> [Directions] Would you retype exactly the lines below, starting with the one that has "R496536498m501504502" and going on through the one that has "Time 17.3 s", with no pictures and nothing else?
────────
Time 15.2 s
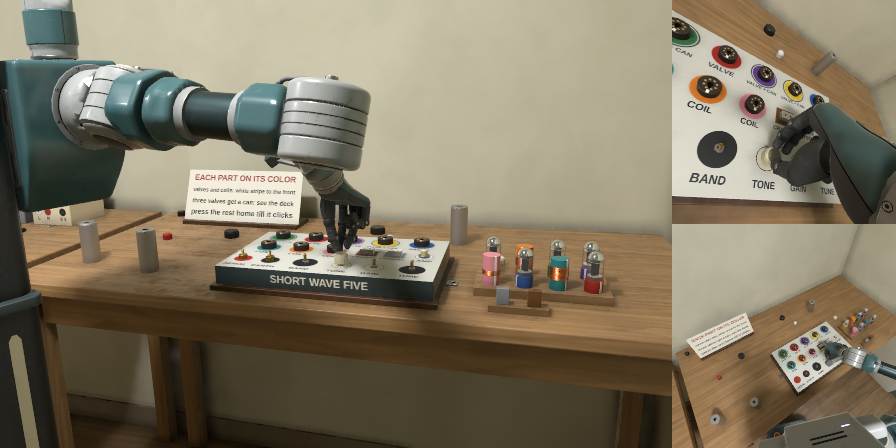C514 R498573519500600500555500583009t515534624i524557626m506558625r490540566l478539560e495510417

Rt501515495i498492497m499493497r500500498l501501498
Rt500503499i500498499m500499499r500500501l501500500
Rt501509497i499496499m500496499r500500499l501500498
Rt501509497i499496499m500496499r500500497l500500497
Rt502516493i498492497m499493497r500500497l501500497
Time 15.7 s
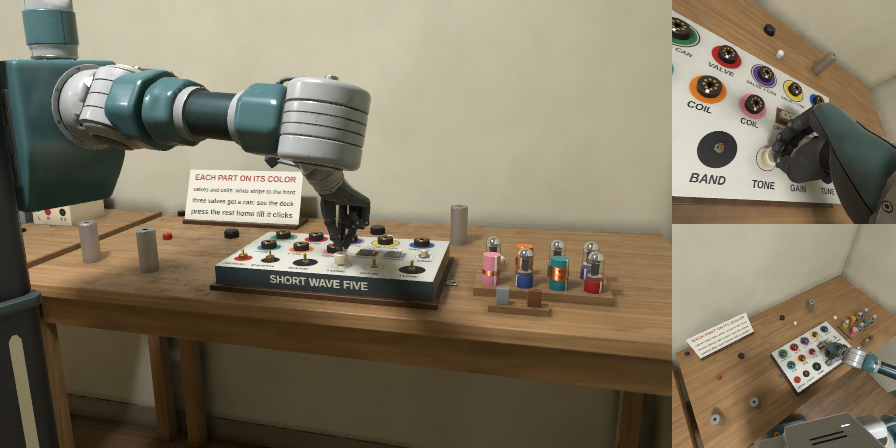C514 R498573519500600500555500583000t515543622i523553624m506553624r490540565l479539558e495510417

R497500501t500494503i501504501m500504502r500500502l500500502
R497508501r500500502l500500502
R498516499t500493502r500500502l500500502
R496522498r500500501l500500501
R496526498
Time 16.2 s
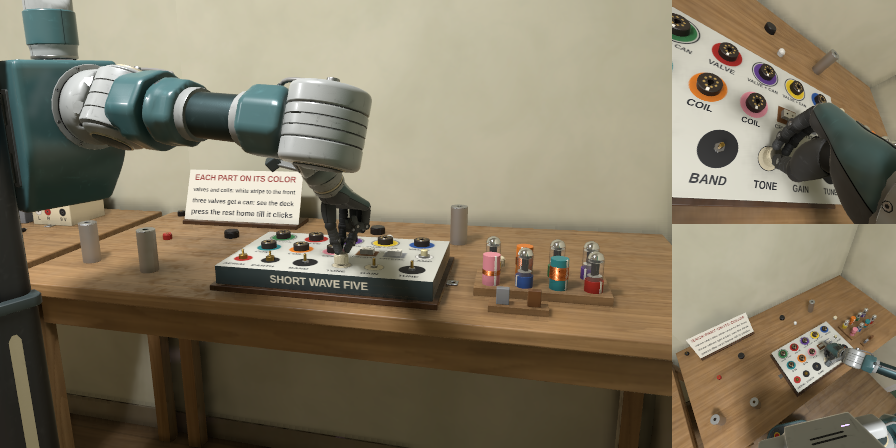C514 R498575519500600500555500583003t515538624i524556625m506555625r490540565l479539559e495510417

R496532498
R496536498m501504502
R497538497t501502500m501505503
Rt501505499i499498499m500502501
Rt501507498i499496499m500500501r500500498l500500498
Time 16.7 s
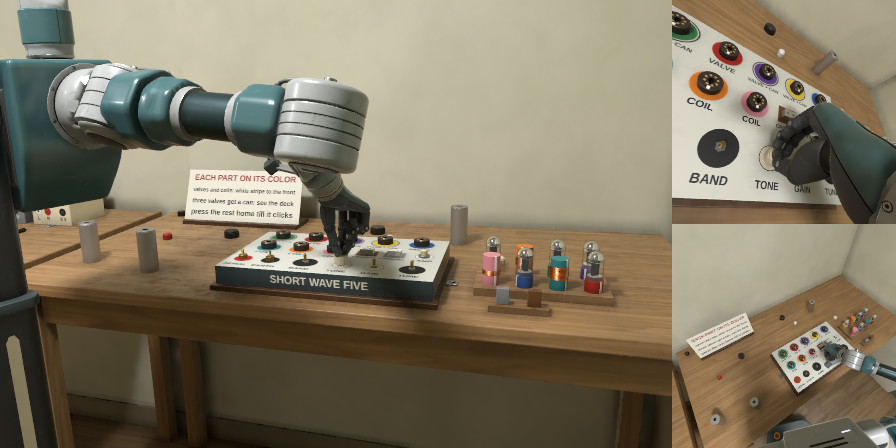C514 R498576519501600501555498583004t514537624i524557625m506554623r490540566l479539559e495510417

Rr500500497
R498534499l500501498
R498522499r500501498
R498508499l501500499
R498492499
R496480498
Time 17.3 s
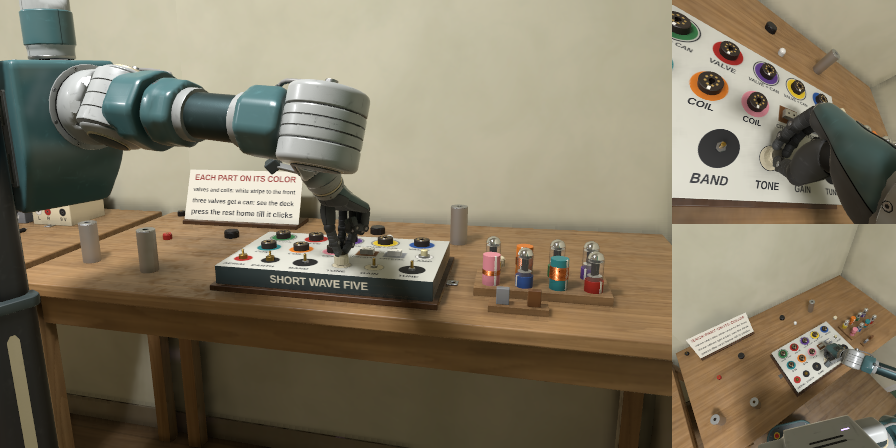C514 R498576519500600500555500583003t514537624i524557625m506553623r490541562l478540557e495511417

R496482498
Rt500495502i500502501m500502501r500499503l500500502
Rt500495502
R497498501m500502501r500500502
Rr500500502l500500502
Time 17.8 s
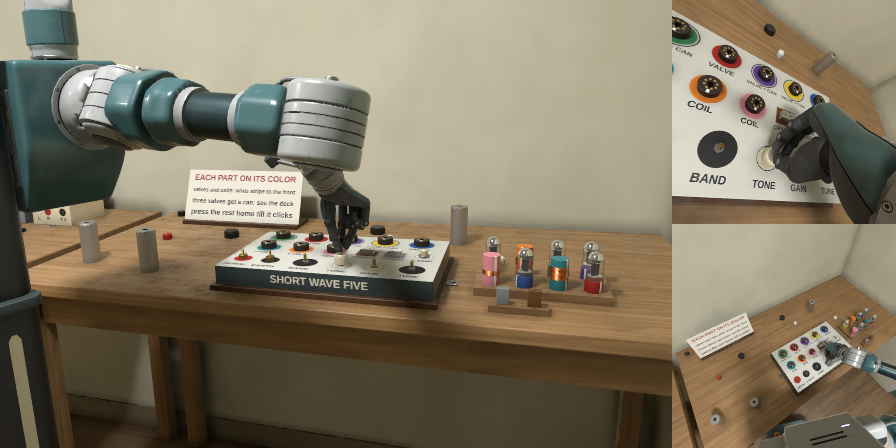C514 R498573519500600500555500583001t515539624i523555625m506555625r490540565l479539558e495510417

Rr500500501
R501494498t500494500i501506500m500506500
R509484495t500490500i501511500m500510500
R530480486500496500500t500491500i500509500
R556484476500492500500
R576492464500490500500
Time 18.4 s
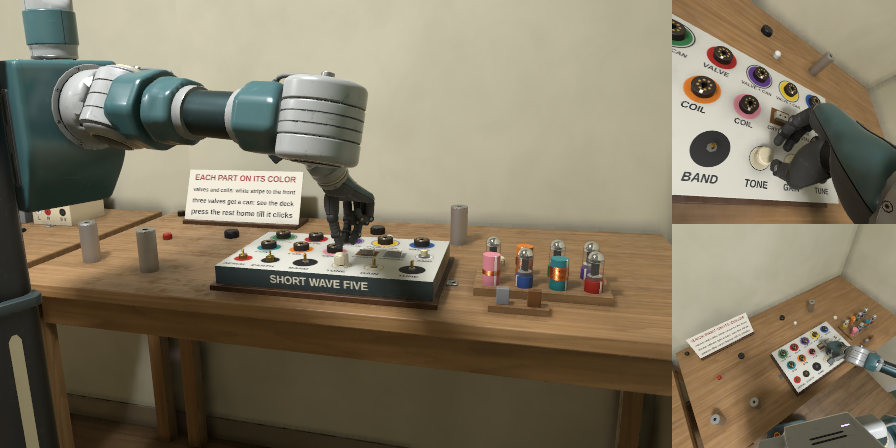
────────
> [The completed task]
R496536498m501504502
R497538497t501502500m501505503
Rt501505499i499498499m500502501
Rt501507498i499496499m500500501r500500498l500500498
Time 16.7 s
C514 R498576519501600501555498583004t514537624i524557625m506554623r490540566l479539559e495510417

Rr500500497
R498534499l500501498
R498522499r500501498
R498508499l501500499
R498492499
R496480498
Time 17.3 s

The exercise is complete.